To determine the bacterial populations, three inoculated leaves from each genotype were ground up and resuspended in 10 mL H2O to harvest bacteria separately. Diluted extract was plated on peptone sucrose agar plates containing 15 mg/L cephalexin.

Plasmid construction and rice transformation

To generate the WRKYssRNAi construct, the fragments of OsWRKY62 and OsWRKY71 were fused by overlapping PCR using primers 5′-TCGCCGACCAAGGATTGAGCACGATCACACTCGAC-3′/5′-TTTGGATCCCAGGAATGTGTGGGAT-3′ (for OsWRKY62); 5′-TCCAAGCGCTTCGTCCAGAACAGCGACGGCTCCG-3′/5′-GTCGAGTGTGATCGTGCTCAATCCTTGGTCGGC-3′ (for OsWRKY71); The fragments of OsWRKY28 and OsWRKY76 were fused by overlapping PCR using primers 5′-TTTGAATTCCTGCGACGCCAA-3′/5′-GAGGCTGTCGACGCTAATTGGTACCCGTCCTTGA-3′ (for OsWRKY76); 5′-TCAAGGACGGGTACCAATTAGCGTCGACAGCCTCGA-3′/5′-CGGAGCCGTCGCTGTTCTGGACGAAGCGCTTGGAG-3′ (for OsWRKY28). Both PCR products were purified and fused by overlapping PCR using primers 5′-TTTGATTCCTGCCGACGCCAA-3′/5′-TTTGGATCCCAGGAATGTGTGGGAT-3′. The final product was cloned into the pGEM T Easy vector (Promega) and confirmed by sequencing. The insert was then excised with BamHI and EcoRI and ligated with a 1 kb, EcoRI-digested GUS fragment into BamHI pre-cut pBlueScript II SK-, yielding a 2.6 kb insert containing fragments from four WRKY IIa member genes in tandem in antisense and sense orientations with GUS linker in the center. This insert was excited with BamHI and cloned into the Ubi-NC1300 vector (Chern et al. 2005b). The insert sequence is available at GenBank under accession number 1288449.

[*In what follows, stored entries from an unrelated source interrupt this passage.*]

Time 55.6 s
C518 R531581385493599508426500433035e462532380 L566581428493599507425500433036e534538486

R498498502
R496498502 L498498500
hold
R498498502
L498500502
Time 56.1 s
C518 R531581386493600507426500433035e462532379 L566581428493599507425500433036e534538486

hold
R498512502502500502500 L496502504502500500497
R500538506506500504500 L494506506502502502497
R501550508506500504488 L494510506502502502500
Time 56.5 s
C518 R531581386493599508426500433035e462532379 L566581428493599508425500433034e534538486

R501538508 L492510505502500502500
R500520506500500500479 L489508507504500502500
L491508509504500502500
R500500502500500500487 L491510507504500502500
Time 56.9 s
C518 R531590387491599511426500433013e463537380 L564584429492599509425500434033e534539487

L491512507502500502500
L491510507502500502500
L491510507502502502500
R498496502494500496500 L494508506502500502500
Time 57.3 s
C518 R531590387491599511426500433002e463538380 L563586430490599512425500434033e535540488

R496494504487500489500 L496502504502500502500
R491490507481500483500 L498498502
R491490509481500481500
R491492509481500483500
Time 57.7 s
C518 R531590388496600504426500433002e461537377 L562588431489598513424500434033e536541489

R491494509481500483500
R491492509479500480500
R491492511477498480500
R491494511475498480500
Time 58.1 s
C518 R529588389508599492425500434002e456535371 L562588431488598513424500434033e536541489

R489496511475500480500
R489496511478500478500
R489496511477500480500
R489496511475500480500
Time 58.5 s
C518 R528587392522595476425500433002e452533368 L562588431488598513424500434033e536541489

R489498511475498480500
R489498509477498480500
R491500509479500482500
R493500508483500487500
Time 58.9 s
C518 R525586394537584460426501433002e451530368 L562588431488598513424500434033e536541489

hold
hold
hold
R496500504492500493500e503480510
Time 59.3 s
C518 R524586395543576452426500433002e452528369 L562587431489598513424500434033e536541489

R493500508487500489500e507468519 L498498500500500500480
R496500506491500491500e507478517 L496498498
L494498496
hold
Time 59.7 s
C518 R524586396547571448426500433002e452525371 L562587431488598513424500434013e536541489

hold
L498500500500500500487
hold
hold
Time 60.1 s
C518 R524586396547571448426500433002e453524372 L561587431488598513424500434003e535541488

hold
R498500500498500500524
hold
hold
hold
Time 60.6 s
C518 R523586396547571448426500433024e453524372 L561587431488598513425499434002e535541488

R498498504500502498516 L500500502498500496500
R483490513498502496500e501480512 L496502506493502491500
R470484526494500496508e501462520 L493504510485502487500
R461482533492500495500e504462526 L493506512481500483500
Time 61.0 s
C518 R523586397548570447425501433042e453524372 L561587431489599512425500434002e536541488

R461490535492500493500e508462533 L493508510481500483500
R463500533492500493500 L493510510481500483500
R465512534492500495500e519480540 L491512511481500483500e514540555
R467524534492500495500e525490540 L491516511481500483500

Rice transformation was as described previously (Chern et al. 2001). Agrobacterium EHA105 was used to infect rice callus. For transformation of Kitaake, hygromycin was used for selection.

RNA extraction and RT-PCR analysis

Total RNA was extracted from leaves using the Trizol reagent (Invitrogen). Total RNA was converted into cDNA using M-MLV reverse transcriptase (EC 2.7.7.49; Invitrogen). PCR analyses were performed with gene-specific primer sets: 5′-ATGGACGACGACGGCGACGGCT-3′/5′- GCGGTCGGCGGCTGCTGTCTC-3′ (for OsWRKY62); 5′- AATGGAGGAAGTATGGTCAGAAGGT-3′/5′- CGTCGATCAGTAGCAATCGTCAAT-3′ (for OsWRKY71); 5′- CATCGTGCCCGGTGAAGAAGAA-3′/5′- AATTCGGGCAGCTTCTGGAGGAT-3′ (for OsWRKY76); 5′- AGAAGGTGACGAAGGACAACCC-3′/5′- GTGACGAGCGCCGCCTTGAAC-3′ (for OsWRKY28); 5′-CGCAGCTCACATTATCAAGTCAGA-3′/5′-GAAGCAGCAATACGGAGATGGATG-3′ (for PR10); 5′- CATGAAGATGCGGACTTACG-3′/5′- ATCCACGCCGTATTCGG-3′ (for GUS). 18S ribosomal RNA was used as an internal control following the QuantumRNA 18S Internal Standards manual (Ambion, Austin, TX, USA). The amplified products were then resolved by gel electrophoresis.